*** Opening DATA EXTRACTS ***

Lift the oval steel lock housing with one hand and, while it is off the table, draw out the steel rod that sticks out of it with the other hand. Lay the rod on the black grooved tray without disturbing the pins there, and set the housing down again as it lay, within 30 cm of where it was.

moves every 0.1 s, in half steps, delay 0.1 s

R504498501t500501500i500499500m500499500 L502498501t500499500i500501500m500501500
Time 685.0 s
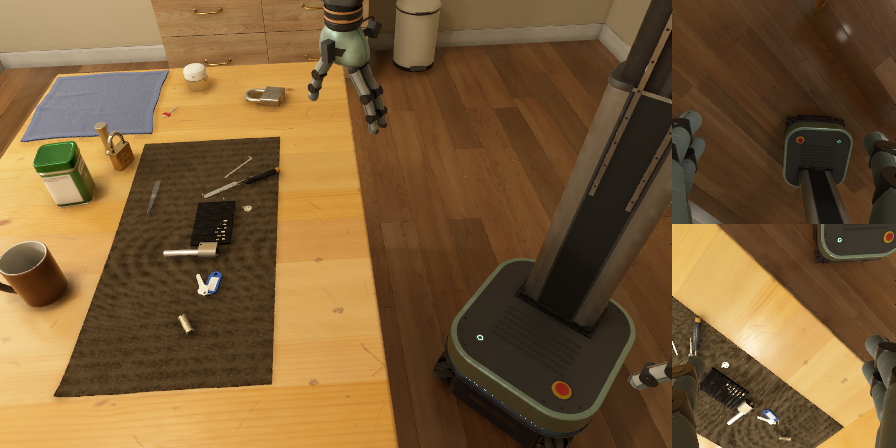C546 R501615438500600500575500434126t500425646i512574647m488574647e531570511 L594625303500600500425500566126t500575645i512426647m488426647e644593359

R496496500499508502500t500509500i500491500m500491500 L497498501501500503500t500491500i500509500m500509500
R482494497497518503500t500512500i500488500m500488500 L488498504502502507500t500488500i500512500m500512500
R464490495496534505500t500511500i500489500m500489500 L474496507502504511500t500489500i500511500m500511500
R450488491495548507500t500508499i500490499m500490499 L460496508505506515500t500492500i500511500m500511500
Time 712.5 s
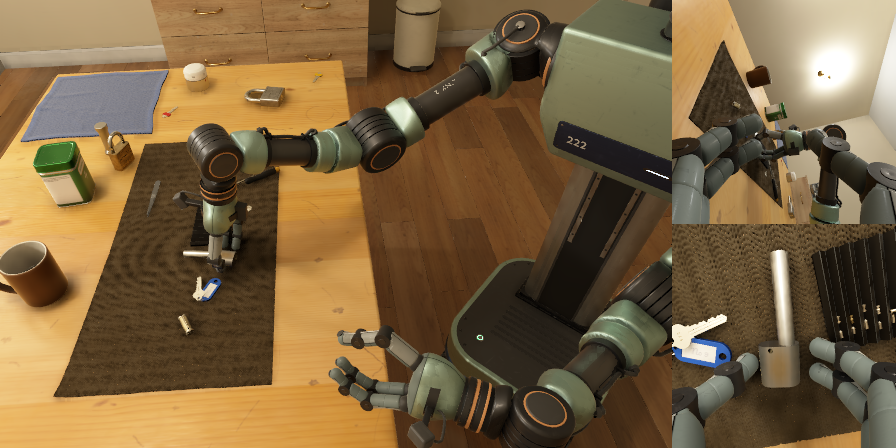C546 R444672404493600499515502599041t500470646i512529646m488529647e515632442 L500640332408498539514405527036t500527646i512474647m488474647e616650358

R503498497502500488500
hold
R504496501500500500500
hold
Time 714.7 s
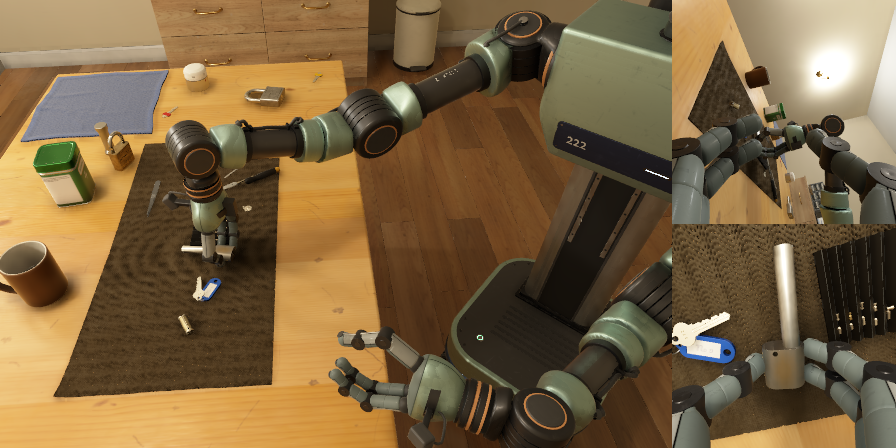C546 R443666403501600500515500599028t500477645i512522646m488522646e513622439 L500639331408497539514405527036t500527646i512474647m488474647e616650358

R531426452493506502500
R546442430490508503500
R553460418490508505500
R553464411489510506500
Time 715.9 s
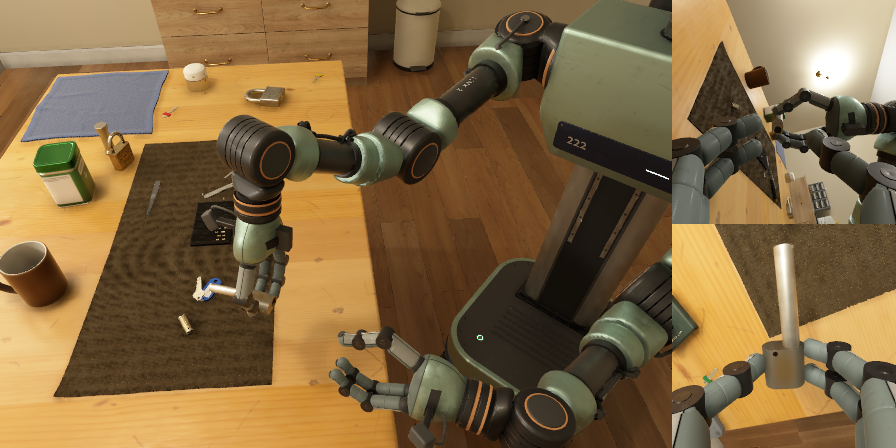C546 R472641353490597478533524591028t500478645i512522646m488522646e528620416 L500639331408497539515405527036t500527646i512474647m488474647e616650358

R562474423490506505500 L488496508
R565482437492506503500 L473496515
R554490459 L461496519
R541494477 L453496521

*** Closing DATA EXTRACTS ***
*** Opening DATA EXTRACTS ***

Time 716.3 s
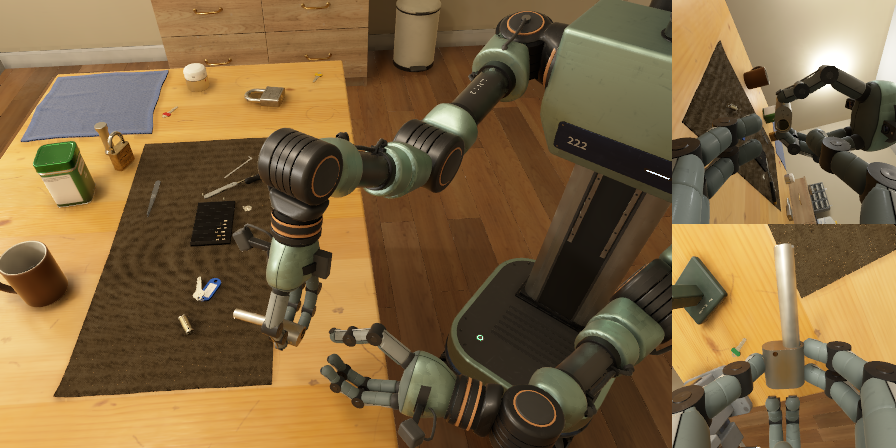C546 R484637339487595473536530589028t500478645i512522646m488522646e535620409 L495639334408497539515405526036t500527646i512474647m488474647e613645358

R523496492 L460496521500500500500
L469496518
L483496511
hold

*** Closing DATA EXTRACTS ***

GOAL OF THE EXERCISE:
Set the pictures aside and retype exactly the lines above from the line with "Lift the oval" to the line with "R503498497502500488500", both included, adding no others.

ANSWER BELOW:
Lift the oval steel lock housing with one hand and, while it is off the table, draw out the steel rod that sticks out of it with the other hand. Lay the rod on the black grooved tray without disturbing the pins there, and set the housing down again as it lay, within 30 cm of where it was.

moves every 0.1 s, in half steps, delay 0.1 s

R504498501t500501500i500499500m500499500 L502498501t500499500i500501500m500501500
Time 685.0 s
C546 R501615438500600500575500434126t500425646i512574647m488574647e531570511 L594625303500600500425500566126t500575645i512426647m488426647e644593359

R496496500499508502500t500509500i500491500m500491500 L497498501501500503500t500491500i500509500m500509500
R482494497497518503500t500512500i500488500m500488500 L488498504502502507500t500488500i500512500m500512500
R464490495496534505500t500511500i500489500m500489500 L474496507502504511500t500489500i500511500m500511500
R450488491495548507500t500508499i500490499m500490499 L460496508505506515500t500492500i500511500m500511500
Time 712.5 s
C546 R444672404493600499515502599041t500470646i512529646m488529647e515632442 L500640332408498539514405527036t500527646i512474647m488474647e616650358

R503498497502500488500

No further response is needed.